8. Indiana Jones and the Kingdom of the Crystal Skull
Our hero (played by Harrison Ford) survives a nuclear detonation by hiding in a lead-lined refrigerator. The appliance is tossed half a mile by the blast. Our aged adventurer emerges from the rubble no worse for wear. While lead lined refrigerator would shield you from radiation, but what about the heat from the nuclear detonation. Also if you went flying hundreds of feet in a refrigerator and landed miles away from where you took off you would probably be dead. Even if he would have survived all of this, he would have got a heavy dose of radiation when he got out.
9. Lucy
Lucy (Scarlett Johansson) gets abducted by a gang in Taipei and forced to carry a bag of drugs in her abdomen. But when the bag bursts, the drug gives her access to the 90 percent of her brain that most of us never use, making her superhuman. The idea that we only use 10 percent of our brains is a myth. We do use all of our brain. Just not at the same time. Also, how does increased brain function make you levitate to the ceiling? I was ready to put up with the silliness, but I kind of balked when all the secrets of the universe was delivered on a pendrive. But that pendrive is not just any USB drive…it’s a space USB drive. One that does not have a set color but can instead see completely through space and time to the stars beyond.
10. Gravity
When Sandra Bullock is hanging on the end of the rope and Clooney says “you can’t hold on to both of us”, there is no reason why she can’t pull both of them toward the station. He weighs almost nothing in space. In fact, there is no reason why the rope went tight instead of bouncing them in the other direction. And there is absolutely no reason why Clooney would float away from the station from a complete stop or not be able to use his free arm to climb over Bullock and get to the rope which would in turn leave her free to climb the rope.

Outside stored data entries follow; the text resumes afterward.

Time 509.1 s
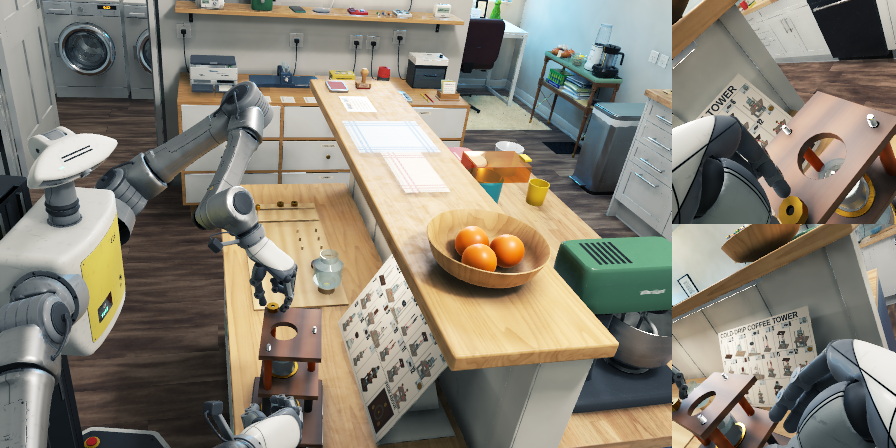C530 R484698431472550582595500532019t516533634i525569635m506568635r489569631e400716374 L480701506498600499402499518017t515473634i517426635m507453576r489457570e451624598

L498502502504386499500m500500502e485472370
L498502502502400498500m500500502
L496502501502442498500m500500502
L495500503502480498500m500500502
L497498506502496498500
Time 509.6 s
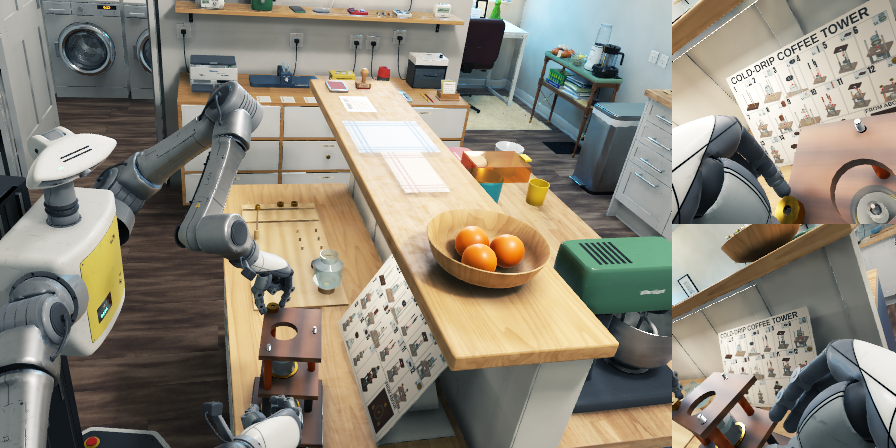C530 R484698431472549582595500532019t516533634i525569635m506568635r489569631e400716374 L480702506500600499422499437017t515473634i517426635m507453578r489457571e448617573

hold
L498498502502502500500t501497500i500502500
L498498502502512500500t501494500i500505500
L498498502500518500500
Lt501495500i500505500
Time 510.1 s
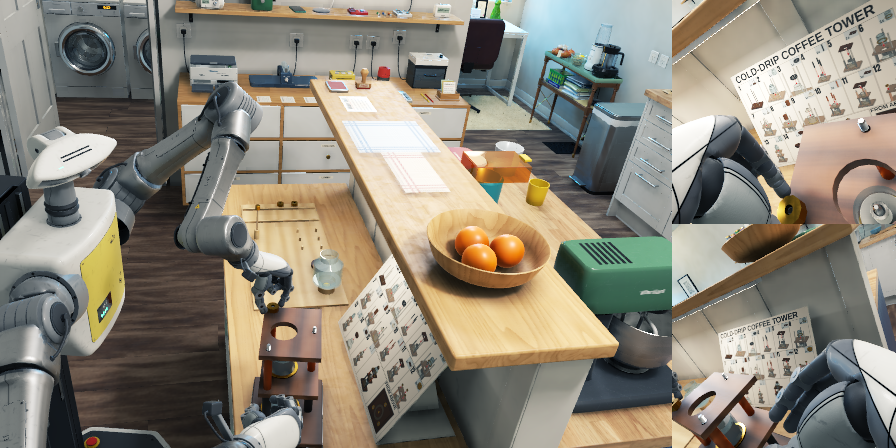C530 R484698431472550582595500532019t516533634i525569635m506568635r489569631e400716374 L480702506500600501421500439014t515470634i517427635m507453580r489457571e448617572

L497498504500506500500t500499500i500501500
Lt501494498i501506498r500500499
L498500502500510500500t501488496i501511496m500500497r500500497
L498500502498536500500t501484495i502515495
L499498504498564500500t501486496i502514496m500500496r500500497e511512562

Bullets curve upwards though
Please explain
Basically, the effect of the bullet being spun through the rifling, creates a kind of lift like an airplane wing. As the bullet travels over a distance, it will fist rise up (sometimes a fraction of an inch, but yes, it is a rise). As the distance continues, that same wind which it is acting on to create lift, will in turn begin to slow the bullet down, overcoming the lift it has created and allowing gravity to pull it down to the ground. Typically, the lighter the bullet, the more visible this up and down curve can be.
This seems a bit strange. It sounds like you are describing the “Magnus effect”, something quite familiar to fans of baseball and football. (soccer for the US citizens) For this to work the spin has to be towards the direction of flight or into a crosswind. Otherwise the forces cancel out and no slight acceleration is induced, forcing the object to change direction. As bullets travel much faster than most gusts of wind, it’s not very likely for this to happen.
Because gravity pulls bullets downwards, they are often fired slightly upwards to counteract this. So if you were watching a slow-motion video of a bullet travelling, it would give the illusion of curving upwards.
However I’m not claiming that you are wrong. There might be a physical effect causing the bullets to curve upwards, which I don’t know about yet, and in that case, I would very much like to learn more 🙂
This was really cool, can we get more of stuff like this?
Great job 🙂
The part about Gravity is wrong; the rope could bream if tugged with that force.